I have a pice of software which is fp32 compute intensive (neural networks compiled with TVM). I compile it for ARM (rk3399 device), here is info:
gcc -v
Using built-in specs.
COLLECT_GCC=gcc
COLLECT_LTO_WRAPPER=/usr/lib/gcc/arm-linux-gnueabihf/5/lto-wrapper
Target: arm-linux-gnueabihf
Configured with: ../src/configure -v --with-pkgversion='Ubuntu/Linaro 5.4.0-6ubuntu1~16.04.12' --with-bugurl=file:///usr/share/doc/gcc-5/README.Bugs --enable-languages=c,ada,c++,java,go,d,fortran,objc,obj-c++ --prefix=/usr --program-suffix=-5 --enable-shared --enable-linker-build-id --libexecdir=/usr/lib --without-included-gettext --enable-threads=posix --libdir=/usr/lib --enable-nls --with-sysroot=/ --enable-clocale=gnu --enable-libstdcxx-debug --enable-libstdcxx-time=yes --with-default-libstdcxx-abi=new --enable-gnu-unique-object --disable-libitm --disable-libquadmath --enable-plugin --with-system-zlib --disable-browser-plugin --enable-java-awt=gtk --enable-gtk-cairo --with-java-home=/usr/lib/jvm/java-1.5.0-gcj-5-armhf/jre --enable-java-home --with-jvm-root-dir=/usr/lib/jvm/java-1.5.0-gcj-5-armhf --with-jvm-jar-dir=/usr/lib/jvm-exports/java-1.5.0-gcj-5-armhf --with-arch-directory=arm --with-ecj-jar=/usr/share/java/eclipse-ecj.jar --enable-objc-gc --enable-multiarch --enable-multilib --disable-sjlj-exceptions --with-arch=armv7-a --with-fpu=vfpv3-d16 --with-float=hard --with-mode=thumb --disable-werror --enable-multilib --enable-checking=release --build=arm-linux-gnueabihf --host=arm-linux-gnueabihf --target=arm-linux-gnueabihf
Thread model: posix
gcc version 5.4.0 20160609 (Ubuntu/Linaro 5.4.0-6ubuntu1~16.04.12)
uname -a
Linux FriendlyELEC 4.4.143 #1 SMP Tue Nov 20 11:10:11 CST 2018 aarch64 aarch64 aarch64 GNU/Linux
lscpu
Architecture: aarch64
Byte Order: Little Endian
CPU(s): 6
On-line CPU(s) list: 0-5
Thread(s) per core: 1
Core(s) per socket: 3
Socket(s): 2
Model name: ARMv8 Processor rev 2 (v8l)
CPU max MHz: 1800.0000
CPU min MHz: 408.0000
Hypervisor vendor: horizontal
Virtualization type: full
The code was initially "slow" and cpp11, I decided to try cpp17 and cpp14. cpp17 was not supported, but cpp14 was.
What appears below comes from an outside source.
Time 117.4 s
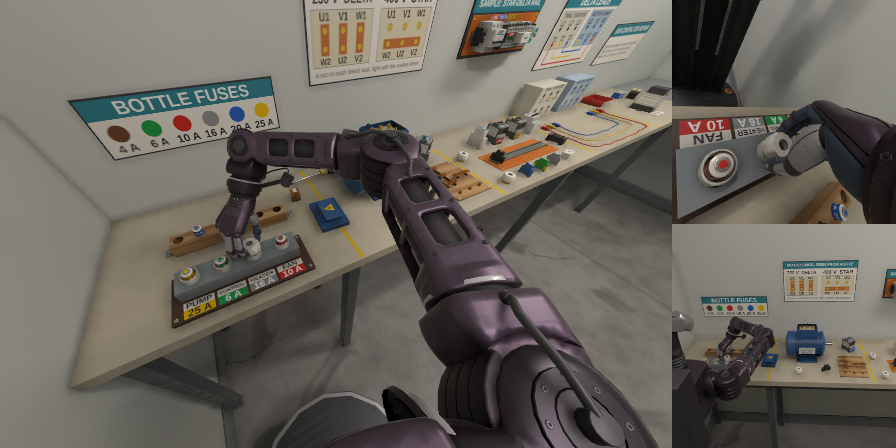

I switched to cpp14 and voila I got boost around 25% in performance. I really tested it to make sure the boost is in fact real and not a measuring mistake. I had this boost for a week then my device rebooted and the boost in performance was gone!
It may sound crazy, but I'm very sure in my code and measurements I had. I didn't have explicit compile flags prior to this gimmick. Now I'm trying to figure out compile flags for GCC to reclaim what was lost, but I don't have much experience with GCC. What could be the issue here? What flags can affect performance that much?
the code uses .so files, compiled with use of llvm and gcc
llvm -device=arm_cpu -target=armv8l-linux-gnueabihf -mattr=+neon,fp-armv8
回答1:
"What flags can affect performance that much?"
Turning on the optimizer -O1
, -O2
or -O3
can have a dramatic effect (default is unoptimized build -O0
).
Enabling link time optimization -flto
can also often give significant improvements.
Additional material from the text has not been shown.